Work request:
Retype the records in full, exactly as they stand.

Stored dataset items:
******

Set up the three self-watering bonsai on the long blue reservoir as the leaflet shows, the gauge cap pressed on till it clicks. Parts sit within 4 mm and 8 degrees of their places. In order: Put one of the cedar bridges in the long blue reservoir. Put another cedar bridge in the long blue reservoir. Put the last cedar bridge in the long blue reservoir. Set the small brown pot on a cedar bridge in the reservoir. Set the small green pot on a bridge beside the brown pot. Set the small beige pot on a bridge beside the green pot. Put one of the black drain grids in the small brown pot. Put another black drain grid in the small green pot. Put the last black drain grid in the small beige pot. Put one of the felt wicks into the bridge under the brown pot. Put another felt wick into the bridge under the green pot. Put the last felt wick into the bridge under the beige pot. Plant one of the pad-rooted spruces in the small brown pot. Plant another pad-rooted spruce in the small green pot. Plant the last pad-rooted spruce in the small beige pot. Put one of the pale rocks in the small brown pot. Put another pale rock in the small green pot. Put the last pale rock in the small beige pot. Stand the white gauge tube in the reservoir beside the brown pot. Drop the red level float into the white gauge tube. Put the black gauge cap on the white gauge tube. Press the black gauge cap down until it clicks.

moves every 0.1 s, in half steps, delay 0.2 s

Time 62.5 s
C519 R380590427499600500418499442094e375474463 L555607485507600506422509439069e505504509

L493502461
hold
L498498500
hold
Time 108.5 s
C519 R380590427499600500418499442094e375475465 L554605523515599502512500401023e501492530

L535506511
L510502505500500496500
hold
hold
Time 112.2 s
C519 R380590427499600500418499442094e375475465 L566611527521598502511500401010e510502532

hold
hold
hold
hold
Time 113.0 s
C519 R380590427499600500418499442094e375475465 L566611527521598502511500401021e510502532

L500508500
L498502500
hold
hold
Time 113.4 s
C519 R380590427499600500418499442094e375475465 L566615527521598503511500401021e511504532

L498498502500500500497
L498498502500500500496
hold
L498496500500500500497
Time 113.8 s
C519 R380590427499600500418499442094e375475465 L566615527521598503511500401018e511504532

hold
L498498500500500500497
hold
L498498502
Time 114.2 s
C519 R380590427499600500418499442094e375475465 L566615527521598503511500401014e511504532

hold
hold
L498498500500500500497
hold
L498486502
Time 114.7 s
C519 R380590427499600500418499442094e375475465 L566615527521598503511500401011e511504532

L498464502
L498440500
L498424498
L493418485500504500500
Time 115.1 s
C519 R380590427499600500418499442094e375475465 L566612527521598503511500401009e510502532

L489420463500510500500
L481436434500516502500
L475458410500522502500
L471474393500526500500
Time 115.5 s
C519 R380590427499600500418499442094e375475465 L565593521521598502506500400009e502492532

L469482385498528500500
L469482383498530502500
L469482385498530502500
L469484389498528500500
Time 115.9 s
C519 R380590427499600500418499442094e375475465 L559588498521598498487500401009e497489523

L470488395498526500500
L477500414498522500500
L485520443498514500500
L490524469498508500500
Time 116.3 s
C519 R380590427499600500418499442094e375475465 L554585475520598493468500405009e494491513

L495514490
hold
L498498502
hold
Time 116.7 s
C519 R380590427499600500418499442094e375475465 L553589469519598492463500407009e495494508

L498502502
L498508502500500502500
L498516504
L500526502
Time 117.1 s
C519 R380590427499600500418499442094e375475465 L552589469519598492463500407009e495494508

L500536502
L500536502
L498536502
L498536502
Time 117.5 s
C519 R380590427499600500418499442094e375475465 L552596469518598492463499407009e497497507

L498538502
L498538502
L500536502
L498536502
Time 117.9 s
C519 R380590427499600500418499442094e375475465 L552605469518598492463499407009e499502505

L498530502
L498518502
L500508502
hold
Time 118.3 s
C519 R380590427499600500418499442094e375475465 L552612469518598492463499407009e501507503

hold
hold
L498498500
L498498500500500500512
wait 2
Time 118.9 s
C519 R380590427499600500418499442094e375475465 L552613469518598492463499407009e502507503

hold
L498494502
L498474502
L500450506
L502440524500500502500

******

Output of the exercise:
Set up the three self-watering bonsai on the long blue reservoir as the leaflet shows, the gauge cap pressed on till it clicks. Parts sit within 4 mm and 8 degrees of their places. In order: Put one of the cedar bridges in the long blue reservoir. Put another cedar bridge in the long blue reservoir. Put the last cedar bridge in the long blue reservoir. Set the small brown pot on a cedar bridge in the reservoir. Set the small green pot on a bridge beside the brown pot. Set the small beige pot on a bridge beside the green pot. Put one of the black drain grids in the small brown pot. Put another black drain grid in the small green pot. Put the last black drain grid in the small beige pot. Put one of the felt wicks into the bridge under the brown pot. Put another felt wick into the bridge under the green pot. Put the last felt wick into the bridge under the beige pot. Plant one of the pad-rooted spruces in the small brown pot. Plant another pad-rooted spruce in the small green pot. Plant the last pad-rooted spruce in the small beige pot. Put one of the pale rocks in the small brown pot. Put another pale rock in the small green pot. Put the last pale rock in the small beige pot. Stand the white gauge tube in the reservoir beside the brown pot. Drop the red level float into the white gauge tube. Put the black gauge cap on the white gauge tube. Press the black gauge cap down until it clicks.

moves every 0.1 s, in half steps, delay 0.2 s

Time 62.5 s
C519 R380590427499600500418499442094e375474463 L555607485507600506422509439069e505504509

L493502461
hold
L498498500
hold
Time 108.5 s
C519 R380590427499600500418499442094e375475465 L554605523515599502512500401023e501492530

L535506511
L510502505500500496500
hold
hold
Time 112.2 s
C519 R380590427499600500418499442094e375475465 L566611527521598502511500401010e510502532

hold
hold
hold
hold
Time 113.0 s
C519 R380590427499600500418499442094e375475465 L566611527521598502511500401021e510502532

L500508500
L498502500
hold
hold
Time 113.4 s
C519 R380590427499600500418499442094e375475465 L566615527521598503511500401021e511504532

L498498502500500500497
L498498502500500500496
hold
L498496500500500500497
Time 113.8 s
C519 R380590427499600500418499442094e375475465 L566615527521598503511500401018e511504532

hold
L498498500500500500497
hold
L498498502
Time 114.2 s
C519 R380590427499600500418499442094e375475465 L566615527521598503511500401014e511504532

hold
hold
L498498500500500500497
hold
L498486502
Time 114.7 s
C519 R380590427499600500418499442094e375475465 L566615527521598503511500401011e511504532

L498464502
L498440500
L498424498
L493418485500504500500
Time 115.1 s
C519 R380590427499600500418499442094e375475465 L566612527521598503511500401009e510502532

L489420463500510500500
L481436434500516502500
L475458410500522502500
L471474393500526500500
Time 115.5 s
C519 R380590427499600500418499442094e375475465 L565593521521598502506500400009e502492532

L469482385498528500500
L469482383498530502500
L469482385498530502500
L469484389498528500500
Time 115.9 s
C519 R380590427499600500418499442094e375475465 L559588498521598498487500401009e497489523

L470488395498526500500
L477500414498522500500
L485520443498514500500
L490524469498508500500
Time 116.3 s
C519 R380590427499600500418499442094e375475465 L554585475520598493468500405009e494491513

L495514490
hold
L498498502
hold
Time 116.7 s
C519 R380590427499600500418499442094e375475465 L553589469519598492463500407009e495494508

L498502502
L498508502500500502500
L498516504
L500526502
Time 117.1 s
C519 R380590427499600500418499442094e375475465 L552589469519598492463500407009e495494508

L500536502
L500536502
L498536502
L498536502
Time 117.5 s
C519 R380590427499600500418499442094e375475465 L552596469518598492463499407009e497497507

L498538502
L498538502
L500536502
L498536502
Time 117.9 s
C519 R380590427499600500418499442094e375475465 L552605469518598492463499407009e499502505

L498530502
L498518502
L500508502
hold
Time 118.3 s
C519 R380590427499600500418499442094e375475465 L552612469518598492463499407009e501507503

hold
hold
L498498500
L498498500500500500512
wait 2
Time 118.9 s
C519 R380590427499600500418499442094e375475465 L552613469518598492463499407009e502507503

hold
L498494502
L498474502
L500450506
L502440524500500502500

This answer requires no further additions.